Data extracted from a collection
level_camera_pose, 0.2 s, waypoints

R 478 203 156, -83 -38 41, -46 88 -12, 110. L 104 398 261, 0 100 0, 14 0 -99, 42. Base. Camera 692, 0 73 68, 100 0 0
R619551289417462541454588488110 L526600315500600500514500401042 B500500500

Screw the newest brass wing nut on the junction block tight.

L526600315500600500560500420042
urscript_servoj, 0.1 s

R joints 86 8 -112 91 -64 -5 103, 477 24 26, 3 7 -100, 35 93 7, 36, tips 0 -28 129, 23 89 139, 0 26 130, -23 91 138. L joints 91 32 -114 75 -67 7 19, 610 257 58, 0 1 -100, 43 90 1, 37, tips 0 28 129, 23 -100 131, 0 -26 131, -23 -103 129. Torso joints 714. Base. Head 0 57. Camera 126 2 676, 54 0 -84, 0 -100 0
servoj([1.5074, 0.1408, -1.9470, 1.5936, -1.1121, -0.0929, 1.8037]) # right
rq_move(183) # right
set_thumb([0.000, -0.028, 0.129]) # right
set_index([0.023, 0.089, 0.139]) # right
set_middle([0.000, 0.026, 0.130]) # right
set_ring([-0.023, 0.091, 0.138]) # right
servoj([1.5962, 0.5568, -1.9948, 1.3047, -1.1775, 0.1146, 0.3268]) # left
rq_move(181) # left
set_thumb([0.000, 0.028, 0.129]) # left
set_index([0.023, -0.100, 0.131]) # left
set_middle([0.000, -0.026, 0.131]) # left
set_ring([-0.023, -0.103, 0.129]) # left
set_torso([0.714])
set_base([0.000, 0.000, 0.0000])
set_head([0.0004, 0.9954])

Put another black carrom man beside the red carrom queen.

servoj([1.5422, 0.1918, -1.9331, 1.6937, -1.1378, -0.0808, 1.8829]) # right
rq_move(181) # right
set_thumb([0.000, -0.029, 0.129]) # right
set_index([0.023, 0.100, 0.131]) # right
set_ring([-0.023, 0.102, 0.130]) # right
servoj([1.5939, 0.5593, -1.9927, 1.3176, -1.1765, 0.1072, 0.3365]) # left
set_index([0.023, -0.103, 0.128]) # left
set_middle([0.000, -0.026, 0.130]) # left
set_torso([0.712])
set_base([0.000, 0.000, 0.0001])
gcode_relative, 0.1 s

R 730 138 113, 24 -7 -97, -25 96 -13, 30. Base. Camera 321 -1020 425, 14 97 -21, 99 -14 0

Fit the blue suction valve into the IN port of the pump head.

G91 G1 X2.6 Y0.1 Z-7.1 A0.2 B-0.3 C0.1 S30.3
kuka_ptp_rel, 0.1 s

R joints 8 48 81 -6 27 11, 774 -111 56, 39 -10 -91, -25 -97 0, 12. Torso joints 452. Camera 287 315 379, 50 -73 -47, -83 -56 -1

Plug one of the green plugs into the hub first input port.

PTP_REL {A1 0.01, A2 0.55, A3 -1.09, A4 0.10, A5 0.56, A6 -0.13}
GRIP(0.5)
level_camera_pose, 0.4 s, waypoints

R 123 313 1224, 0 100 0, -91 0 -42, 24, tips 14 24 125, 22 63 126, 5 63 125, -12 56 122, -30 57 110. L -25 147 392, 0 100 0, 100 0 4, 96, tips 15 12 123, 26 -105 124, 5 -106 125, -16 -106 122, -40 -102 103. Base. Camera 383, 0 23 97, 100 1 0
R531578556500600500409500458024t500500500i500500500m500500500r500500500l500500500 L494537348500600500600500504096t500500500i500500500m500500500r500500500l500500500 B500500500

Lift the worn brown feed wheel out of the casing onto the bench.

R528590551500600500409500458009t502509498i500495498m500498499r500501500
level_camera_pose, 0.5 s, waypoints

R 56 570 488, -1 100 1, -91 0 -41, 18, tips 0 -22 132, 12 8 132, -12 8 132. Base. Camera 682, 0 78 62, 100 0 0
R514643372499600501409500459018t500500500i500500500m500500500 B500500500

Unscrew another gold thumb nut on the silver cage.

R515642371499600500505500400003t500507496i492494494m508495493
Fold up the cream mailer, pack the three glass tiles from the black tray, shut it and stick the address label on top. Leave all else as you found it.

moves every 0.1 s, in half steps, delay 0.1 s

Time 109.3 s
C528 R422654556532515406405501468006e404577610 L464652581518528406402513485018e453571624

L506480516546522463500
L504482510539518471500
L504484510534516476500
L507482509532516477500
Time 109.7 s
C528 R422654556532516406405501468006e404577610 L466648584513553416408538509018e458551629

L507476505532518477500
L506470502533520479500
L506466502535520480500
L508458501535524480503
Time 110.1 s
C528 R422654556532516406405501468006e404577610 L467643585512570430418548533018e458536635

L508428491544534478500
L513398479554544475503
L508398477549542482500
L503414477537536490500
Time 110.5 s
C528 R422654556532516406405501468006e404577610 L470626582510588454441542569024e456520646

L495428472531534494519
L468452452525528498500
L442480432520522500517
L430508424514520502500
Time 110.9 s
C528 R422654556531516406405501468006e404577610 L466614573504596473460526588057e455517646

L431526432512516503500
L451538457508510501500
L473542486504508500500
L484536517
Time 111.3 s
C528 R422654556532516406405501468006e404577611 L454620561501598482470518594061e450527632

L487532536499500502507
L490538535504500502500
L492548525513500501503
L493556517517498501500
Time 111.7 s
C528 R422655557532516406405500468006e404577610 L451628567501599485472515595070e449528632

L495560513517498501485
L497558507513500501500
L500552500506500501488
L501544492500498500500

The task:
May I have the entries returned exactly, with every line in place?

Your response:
level_camera_pose, 0.2 s, waypoints

R 478 203 156, -83 -38 41, -46 88 -12, 110. L 104 398 261, 0 100 0, 14 0 -99, 42. Base. Camera 692, 0 73 68, 100 0 0
R619551289417462541454588488110 L526600315500600500514500401042 B500500500

Screw the newest brass wing nut on the junction block tight.

L526600315500600500560500420042
urscript_servoj, 0.1 s

R joints 86 8 -112 91 -64 -5 103, 477 24 26, 3 7 -100, 35 93 7, 36, tips 0 -28 129, 23 89 139, 0 26 130, -23 91 138. L joints 91 32 -114 75 -67 7 19, 610 257 58, 0 1 -100, 43 90 1, 37, tips 0 28 129, 23 -100 131, 0 -26 131, -23 -103 129. Torso joints 714. Base. Head 0 57. Camera 126 2 676, 54 0 -84, 0 -100 0
servoj([1.5074, 0.1408, -1.9470, 1.5936, -1.1121, -0.0929, 1.8037]) # right
rq_move(183) # right
set_thumb([0.000, -0.028, 0.129]) # right
set_index([0.023, 0.089, 0.139]) # right
set_middle([0.000, 0.026, 0.130]) # right
set_ring([-0.023, 0.091, 0.138]) # right
servoj([1.5962, 0.5568, -1.9948, 1.3047, -1.1775, 0.1146, 0.3268]) # left
rq_move(181) # left
set_thumb([0.000, 0.028, 0.129]) # left
set_index([0.023, -0.100, 0.131]) # left
set_middle([0.000, -0.026, 0.131]) # left
set_ring([-0.023, -0.103, 0.129]) # left
set_torso([0.714])
set_base([0.000, 0.000, 0.0000])
set_head([0.0004, 0.9954])

Put another black carrom man beside the red carrom queen.

servoj([1.5422, 0.1918, -1.9331, 1.6937, -1.1378, -0.0808, 1.8829]) # right
rq_move(181) # right
set_thumb([0.000, -0.029, 0.129]) # right
set_index([0.023, 0.100, 0.131]) # right
set_ring([-0.023, 0.102, 0.130]) # right
servoj([1.5939, 0.5593, -1.9927, 1.3176, -1.1765, 0.1072, 0.3365]) # left
set_index([0.023, -0.103, 0.128]) # left
set_middle([0.000, -0.026, 0.130]) # left
set_torso([0.712])
set_base([0.000, 0.000, 0.0001])
gcode_relative, 0.1 s

R 730 138 113, 24 -7 -97, -25 96 -13, 30. Base. Camera 321 -1020 425, 14 97 -21, 99 -14 0

Fit the blue suction valve into the IN port of the pump head.

G91 G1 X2.6 Y0.1 Z-7.1 A0.2 B-0.3 C0.1 S30.3
kuka_ptp_rel, 0.1 s

R joints 8 48 81 -6 27 11, 774 -111 56, 39 -10 -91, -25 -97 0, 12. Torso joints 452. Camera 287 315 379, 50 -73 -47, -83 -56 -1

Plug one of the green plugs into the hub first input port.

PTP_REL {A1 0.01, A2 0.55, A3 -1.09, A4 0.10, A5 0.56, A6 -0.13}
GRIP(0.5)
level_camera_pose, 0.4 s, waypoints

R 123 313 1224, 0 100 0, -91 0 -42, 24, tips 14 24 125, 22 63 126, 5 63 125, -12 56 122, -30 57 110. L -25 147 392, 0 100 0, 100 0 4, 96, tips 15 12 123, 26 -105 124, 5 -106 125, -16 -106 122, -40 -102 103. Base. Camera 383, 0 23 97, 100 1 0
R531578556500600500409500458024t500500500i500500500m500500500r500500500l500500500 L494537348500600500600500504096t500500500i500500500m500500500r500500500l500500500 B500500500

Lift the worn brown feed wheel out of the casing onto the bench.

R528590551500600500409500458009t502509498i500495498m500498499r500501500
level_camera_pose, 0.5 s, waypoints

R 56 570 488, -1 100 1, -91 0 -41, 18, tips 0 -22 132, 12 8 132, -12 8 132. Base. Camera 682, 0 78 62, 100 0 0
R514643372499600501409500459018t500500500i500500500m500500500 B500500500

Unscrew another gold thumb nut on the silver cage.

R515642371499600500505500400003t500507496i492494494m508495493
Fold up the cream mailer, pack the three glass tiles from the black tray, shut it and stick the address label on top. Leave all else as you found it.

moves every 0.1 s, in half steps, delay 0.1 s

Time 109.3 s
C528 R422654556532515406405501468006e404577610 L464652581518528406402513485018e453571624

L506480516546522463500
L504482510539518471500
L504484510534516476500
L507482509532516477500
Time 109.7 s
C528 R422654556532516406405501468006e404577610 L466648584513553416408538509018e458551629

L507476505532518477500
L506470502533520479500
L506466502535520480500
L508458501535524480503
Time 110.1 s
C528 R422654556532516406405501468006e404577610 L467643585512570430418548533018e458536635

L508428491544534478500
L513398479554544475503
L508398477549542482500
L503414477537536490500
Time 110.5 s
C528 R422654556532516406405501468006e404577610 L470626582510588454441542569024e456520646

L495428472531534494519
L468452452525528498500
L442480432520522500517
L430508424514520502500
Time 110.9 s
C528 R422654556531516406405501468006e404577610 L466614573504596473460526588057e455517646

L431526432512516503500
L451538457508510501500
L473542486504508500500
L484536517
Time 111.3 s
C528 R422654556532516406405501468006e404577611 L454620561501598482470518594061e450527632

L487532536499500502507
L490538535504500502500
L492548525513500501503
L493556517517498501500
Time 111.7 s
C528 R422655557532516406405500468006e404577610 L451628567501599485472515595070e449528632

L495560513517498501485
L497558507513500501500
L500552500506500501488
L501544492500498500500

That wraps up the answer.